Она переодевалась за ширмой, а в креслице у туалета он неожиданно и с некоторым смущением обнаружил мужа.
Борис Ильич поздоровался преувеличенно вежливо, тот чуть насмешливо взглянул на цветы, принесенные молодым ученым, и тут Борис Ильич заметил, как актриса выглянула из-за ширмы и, кивком головы показав ему на мужа, высунула язык.
Муж ничего не успел заметить, он сидел к ней спиной.
Но для Бориса Ильича все было кончено. Вульгарный жест его потряс.
Вскоре Ольга Бакланова уехала за границу и уже в Россию не вернулась.
А Борис Ильич остался холостяком.
В эти годы Збарский был назначен представителем СССР в Лиге Наций, в одной из ее постоянных комиссий. Надежные и проверенные ассистенты и сотрудники Мавзолея делали возможным его отъезды в Женеву на пленарные заседания.

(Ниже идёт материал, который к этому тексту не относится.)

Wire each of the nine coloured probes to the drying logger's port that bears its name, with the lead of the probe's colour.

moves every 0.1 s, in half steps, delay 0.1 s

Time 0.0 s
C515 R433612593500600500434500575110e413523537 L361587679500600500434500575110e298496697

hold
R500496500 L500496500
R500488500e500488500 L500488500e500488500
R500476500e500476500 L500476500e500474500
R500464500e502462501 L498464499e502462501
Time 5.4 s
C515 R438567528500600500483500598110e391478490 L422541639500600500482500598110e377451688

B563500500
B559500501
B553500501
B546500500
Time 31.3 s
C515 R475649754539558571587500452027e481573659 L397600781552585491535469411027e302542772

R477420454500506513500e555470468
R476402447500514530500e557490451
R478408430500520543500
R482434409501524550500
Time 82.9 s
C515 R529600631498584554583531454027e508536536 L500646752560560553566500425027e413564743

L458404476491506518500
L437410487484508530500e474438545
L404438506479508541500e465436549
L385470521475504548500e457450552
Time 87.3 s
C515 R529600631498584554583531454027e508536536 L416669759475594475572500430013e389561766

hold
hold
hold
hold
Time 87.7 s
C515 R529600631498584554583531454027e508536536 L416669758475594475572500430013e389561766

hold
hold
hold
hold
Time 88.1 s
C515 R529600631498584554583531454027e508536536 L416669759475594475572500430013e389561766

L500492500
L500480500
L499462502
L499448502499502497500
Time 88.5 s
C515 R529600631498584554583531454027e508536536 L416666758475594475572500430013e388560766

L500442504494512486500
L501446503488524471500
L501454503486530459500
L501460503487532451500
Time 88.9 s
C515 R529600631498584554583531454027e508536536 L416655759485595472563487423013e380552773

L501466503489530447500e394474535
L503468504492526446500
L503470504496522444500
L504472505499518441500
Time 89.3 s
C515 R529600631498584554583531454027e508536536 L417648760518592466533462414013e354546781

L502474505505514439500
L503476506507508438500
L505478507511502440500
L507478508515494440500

Однажды, когда Борис Ильич отправился в очередную поездку в Лигу Наций, на пограничной в те годы станции Негорелое к нему в купе сел какой-то иностранец. Через несколько минут опытному и разбирающемуся в людях Збарскому стало ясно — тот подсел не случайно.
Так и было. Новый пассажир, якобы только что узнав, кем был его спутник, завел разговор о Мавзолее, сказав между прочим с улыбкой, что русские и ныне проявили полную практическую беспомощность в вопросах, связанных с доходами и дивидендами. Будь такой прецедент в нашей стране, плата за вход, даже самая скромная, дала бы миллионы долларов. И, нимало не смущаясь, новый пассажир предложил Збарскому, чтобы тут, за границей, конечно же за самое высокое вознаграждение сообщить, хотя бы в общих чертах, секрет бальзамирования. Збарский вежливо, но непреклонно попросил настойчивую личность тотчас же пересесть в другое купе.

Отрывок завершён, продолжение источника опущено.